2. **Learning ownership**: Who owns a learning — the contract creator, the repository, or the organization?
3. **Privacy**: Are learnings visible to all users, or scoped by access control?
4. **Embedding model**: For similarity-based deduplication and search, which embedding model should be used? Trade-off between quality and cost.
5. **Storage limits**: Should there be a cap on the number of learnings per repository/owner?
6. **Manual curation**: Should users be able to manually create, edit, or delete learnings outside the compound phase?

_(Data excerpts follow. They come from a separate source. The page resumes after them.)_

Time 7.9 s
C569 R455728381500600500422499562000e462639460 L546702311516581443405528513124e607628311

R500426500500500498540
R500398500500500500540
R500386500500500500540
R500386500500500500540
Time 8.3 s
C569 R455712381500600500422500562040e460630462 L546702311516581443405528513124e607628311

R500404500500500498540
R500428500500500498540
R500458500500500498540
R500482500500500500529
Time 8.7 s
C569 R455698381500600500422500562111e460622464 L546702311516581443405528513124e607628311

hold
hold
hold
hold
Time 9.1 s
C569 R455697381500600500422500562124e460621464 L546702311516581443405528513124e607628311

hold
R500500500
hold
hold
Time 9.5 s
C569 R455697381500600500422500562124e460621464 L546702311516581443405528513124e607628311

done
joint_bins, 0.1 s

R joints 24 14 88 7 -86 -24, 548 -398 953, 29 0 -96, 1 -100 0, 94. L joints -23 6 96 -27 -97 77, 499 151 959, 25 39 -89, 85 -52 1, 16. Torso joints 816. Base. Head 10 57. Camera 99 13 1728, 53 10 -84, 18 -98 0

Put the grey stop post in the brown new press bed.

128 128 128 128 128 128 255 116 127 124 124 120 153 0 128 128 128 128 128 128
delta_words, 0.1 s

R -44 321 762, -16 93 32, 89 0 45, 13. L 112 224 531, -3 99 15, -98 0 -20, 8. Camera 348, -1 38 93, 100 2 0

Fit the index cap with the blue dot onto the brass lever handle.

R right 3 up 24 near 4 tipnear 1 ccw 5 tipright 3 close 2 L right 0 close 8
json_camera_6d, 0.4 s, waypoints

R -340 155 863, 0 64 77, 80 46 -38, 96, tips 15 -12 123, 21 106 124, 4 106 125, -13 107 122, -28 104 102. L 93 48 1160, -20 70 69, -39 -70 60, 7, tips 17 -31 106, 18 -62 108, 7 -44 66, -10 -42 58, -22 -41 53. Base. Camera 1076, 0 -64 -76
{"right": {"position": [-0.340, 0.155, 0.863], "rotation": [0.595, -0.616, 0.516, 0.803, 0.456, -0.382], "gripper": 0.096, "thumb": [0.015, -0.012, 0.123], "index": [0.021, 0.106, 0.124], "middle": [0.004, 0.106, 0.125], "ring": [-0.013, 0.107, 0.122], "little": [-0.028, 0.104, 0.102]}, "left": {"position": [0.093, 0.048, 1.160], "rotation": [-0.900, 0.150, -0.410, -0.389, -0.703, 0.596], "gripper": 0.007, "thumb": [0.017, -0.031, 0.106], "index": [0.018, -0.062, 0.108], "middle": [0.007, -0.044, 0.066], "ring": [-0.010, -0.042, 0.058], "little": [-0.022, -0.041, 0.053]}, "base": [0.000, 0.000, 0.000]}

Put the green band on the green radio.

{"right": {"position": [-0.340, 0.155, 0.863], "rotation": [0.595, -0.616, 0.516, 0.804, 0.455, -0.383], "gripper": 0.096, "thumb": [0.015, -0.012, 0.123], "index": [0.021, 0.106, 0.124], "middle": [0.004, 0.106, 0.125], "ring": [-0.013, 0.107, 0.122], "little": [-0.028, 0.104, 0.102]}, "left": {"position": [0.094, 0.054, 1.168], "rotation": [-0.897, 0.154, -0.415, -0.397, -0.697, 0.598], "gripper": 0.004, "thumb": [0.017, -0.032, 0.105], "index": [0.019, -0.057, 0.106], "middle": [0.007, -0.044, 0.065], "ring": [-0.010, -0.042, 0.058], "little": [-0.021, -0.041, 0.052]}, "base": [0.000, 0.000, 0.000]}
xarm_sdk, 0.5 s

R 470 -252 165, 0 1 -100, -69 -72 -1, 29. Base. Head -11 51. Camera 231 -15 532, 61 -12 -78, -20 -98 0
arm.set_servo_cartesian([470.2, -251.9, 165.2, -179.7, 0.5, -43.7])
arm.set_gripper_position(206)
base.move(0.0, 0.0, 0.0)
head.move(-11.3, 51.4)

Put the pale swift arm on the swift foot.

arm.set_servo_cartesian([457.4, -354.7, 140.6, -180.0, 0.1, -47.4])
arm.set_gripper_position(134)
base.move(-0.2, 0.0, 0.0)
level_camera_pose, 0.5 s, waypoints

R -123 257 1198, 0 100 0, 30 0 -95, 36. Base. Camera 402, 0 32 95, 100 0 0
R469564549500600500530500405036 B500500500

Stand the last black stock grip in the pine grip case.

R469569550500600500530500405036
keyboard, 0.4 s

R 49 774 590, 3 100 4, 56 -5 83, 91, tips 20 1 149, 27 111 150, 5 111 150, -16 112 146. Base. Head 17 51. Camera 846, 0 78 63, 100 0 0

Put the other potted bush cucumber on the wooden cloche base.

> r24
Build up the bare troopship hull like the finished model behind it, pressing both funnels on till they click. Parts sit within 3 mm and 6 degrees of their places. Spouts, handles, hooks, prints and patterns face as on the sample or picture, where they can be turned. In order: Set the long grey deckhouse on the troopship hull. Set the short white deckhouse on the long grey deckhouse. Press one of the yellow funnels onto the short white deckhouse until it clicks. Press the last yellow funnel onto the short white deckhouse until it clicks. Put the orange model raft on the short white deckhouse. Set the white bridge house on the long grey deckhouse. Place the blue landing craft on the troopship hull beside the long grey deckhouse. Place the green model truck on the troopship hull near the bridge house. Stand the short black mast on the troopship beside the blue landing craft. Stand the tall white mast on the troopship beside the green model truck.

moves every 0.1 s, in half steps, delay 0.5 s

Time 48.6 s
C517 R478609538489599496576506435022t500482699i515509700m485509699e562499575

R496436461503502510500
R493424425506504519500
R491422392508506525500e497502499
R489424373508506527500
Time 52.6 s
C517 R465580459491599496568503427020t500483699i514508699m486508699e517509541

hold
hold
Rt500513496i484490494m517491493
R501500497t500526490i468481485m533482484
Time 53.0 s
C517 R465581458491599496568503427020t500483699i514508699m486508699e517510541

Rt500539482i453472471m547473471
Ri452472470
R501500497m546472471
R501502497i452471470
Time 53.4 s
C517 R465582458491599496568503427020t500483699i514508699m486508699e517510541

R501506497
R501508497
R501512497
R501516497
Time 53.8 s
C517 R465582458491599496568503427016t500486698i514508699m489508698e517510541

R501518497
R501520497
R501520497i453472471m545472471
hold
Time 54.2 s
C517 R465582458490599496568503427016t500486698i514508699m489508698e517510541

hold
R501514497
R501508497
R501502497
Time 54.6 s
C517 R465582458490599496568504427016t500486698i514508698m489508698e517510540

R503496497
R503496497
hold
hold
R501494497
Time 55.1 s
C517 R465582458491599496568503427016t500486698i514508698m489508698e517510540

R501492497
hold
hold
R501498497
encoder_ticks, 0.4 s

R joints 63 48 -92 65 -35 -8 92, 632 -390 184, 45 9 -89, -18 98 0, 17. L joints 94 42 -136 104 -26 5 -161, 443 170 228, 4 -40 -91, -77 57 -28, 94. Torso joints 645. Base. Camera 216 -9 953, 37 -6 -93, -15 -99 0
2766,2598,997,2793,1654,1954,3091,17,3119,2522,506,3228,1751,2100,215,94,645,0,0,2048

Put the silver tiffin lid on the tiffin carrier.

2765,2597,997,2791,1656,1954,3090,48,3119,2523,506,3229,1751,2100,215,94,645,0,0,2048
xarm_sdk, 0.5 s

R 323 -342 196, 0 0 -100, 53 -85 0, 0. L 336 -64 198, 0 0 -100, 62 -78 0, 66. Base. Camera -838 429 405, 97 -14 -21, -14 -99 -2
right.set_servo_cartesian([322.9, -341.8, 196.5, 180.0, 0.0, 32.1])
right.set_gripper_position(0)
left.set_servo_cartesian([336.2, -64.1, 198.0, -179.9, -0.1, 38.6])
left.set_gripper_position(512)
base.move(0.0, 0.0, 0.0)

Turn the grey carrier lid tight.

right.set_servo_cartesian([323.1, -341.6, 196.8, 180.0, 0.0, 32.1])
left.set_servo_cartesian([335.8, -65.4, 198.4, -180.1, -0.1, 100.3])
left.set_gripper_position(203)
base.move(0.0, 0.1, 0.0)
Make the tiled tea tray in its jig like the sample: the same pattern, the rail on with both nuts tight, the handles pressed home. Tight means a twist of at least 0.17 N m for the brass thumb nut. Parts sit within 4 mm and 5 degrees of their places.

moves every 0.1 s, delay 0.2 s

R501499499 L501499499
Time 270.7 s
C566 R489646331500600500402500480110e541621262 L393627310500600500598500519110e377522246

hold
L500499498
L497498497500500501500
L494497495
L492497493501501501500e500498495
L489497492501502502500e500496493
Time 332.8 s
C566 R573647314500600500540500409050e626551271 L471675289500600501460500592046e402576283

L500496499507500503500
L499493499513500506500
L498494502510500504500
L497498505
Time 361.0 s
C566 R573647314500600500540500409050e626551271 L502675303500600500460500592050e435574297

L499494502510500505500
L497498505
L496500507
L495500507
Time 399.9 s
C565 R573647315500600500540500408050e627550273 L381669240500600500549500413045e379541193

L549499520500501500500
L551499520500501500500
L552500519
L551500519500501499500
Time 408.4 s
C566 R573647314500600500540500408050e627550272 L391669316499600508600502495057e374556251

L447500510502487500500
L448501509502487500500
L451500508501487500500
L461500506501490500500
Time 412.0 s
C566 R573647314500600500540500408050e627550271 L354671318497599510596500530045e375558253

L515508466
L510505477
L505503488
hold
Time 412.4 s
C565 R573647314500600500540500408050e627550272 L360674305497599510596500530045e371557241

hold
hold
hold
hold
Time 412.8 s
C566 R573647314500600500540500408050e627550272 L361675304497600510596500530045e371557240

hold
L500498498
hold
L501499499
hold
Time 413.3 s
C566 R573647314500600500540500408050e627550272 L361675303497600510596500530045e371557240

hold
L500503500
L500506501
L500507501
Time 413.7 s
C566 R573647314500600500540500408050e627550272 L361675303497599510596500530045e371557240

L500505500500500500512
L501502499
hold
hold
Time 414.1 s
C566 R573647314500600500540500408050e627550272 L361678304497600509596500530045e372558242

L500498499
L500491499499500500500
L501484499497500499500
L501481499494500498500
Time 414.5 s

7. **Export/import**: Should learnings be exportable/importable across makima instances?
---
## Alternatives Considered
| Alternative | Pros | Cons | Decision |
|-------------|------|------|----------|
| Store learnings only in contract files | Simple, uses existing infrastructure | Not easily searchable across contracts | Rejected — search is critical |
| Store learnings only in repo files | Portable, version-controlled, greppable | Lost if repo deleted; no cross-repo search | Partial — use as secondary storage |
| Use external knowledge base (e.g., vector DB) | Best search quality | Added infrastructure dependency | Deferred — consider for v2 |
| Manual-only knowledge capture | No noise | Knowledge rarely captured | Rejected — must be automatic |
| Full contract history indexing | Most complete | Massive storage, noise, privacy concerns | Rejected — too much signal-to-noise |
---
## Priority & Complexity Assessment
- **Priority: HIGH** — This is the defining feature of compound engineering. Without knowledge accumulation, every contract starts from scratch. This is the feature that creates compounding returns.
- **Complexity: MEDIUM** — Core capture and storage is straightforward using existing contract files and repo sync. Search quality and relevance decay require iterative refinement.
- **Risk: MEDIUM** — Primary risk is low adoption (users skip compound phase) mitigated by auto-trigger. Secondary risk is knowledge base noise mitigated by quality gates.